The Fox by the Pool
Margaret sat on the back porch watching her great-granddaughter Lily splash in the family pool, the same pool where Margaret's children had learned to swim forty summers ago. The water glittered like diamonds in the afternoon sun, and for a moment, Margaret was twenty-two again, her dark hair flowing free as she floated on her back, dreaming of the future.
'Great-Grandma, look!' Lily called, holding up a small black rectangle. 'Your iphone is ringing!'
Margaret smiled. She still called it 'the telephone' in her mind, though Lily had showed her how to use it countless times. 'Thank you, sweetheart.' The call was from her daughter, checking in as she did every Sunday. Their weekly conversations had become a lifeline, a thin cable connecting them across the miles.
But it was the sudden movement near the garden that made Margaret catch her breath. A fox—magnificent with its copper coat and alert eyes—stood at the pool's edge, watching them with what seemed like curiosity.
'Look, Lily,' Margaret whispered, not wanting to startle their visitor. 'A fox.'
The creature's tail swished once, twice, before it turned and disappeared between the rosebushes as quickly as it had appeared.
'Do you think it comes here often?' Lily asked, swimming to the edge.
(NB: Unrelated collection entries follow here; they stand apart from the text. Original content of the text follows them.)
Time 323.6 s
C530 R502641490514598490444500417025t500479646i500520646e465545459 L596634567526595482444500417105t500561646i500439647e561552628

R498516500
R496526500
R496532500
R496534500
'Maybe it has,' Margaret said softly. 'Maybe it's been watching this family for longer than we know.'
That evening, as Margaret brushed her thin white hair by the mirror, she thought about how life circles back. The old cable television she'd finally replaced with streaming, the pool that had seen three generations, the fox carrying ancient wisdom in its golden eyes. All of it weaving together—the old and the new, what remains and what transforms.
She picked up the iphone and texted Lily: 'Thank you for today.' Some bridges connect generations in ways we only recognize looking back.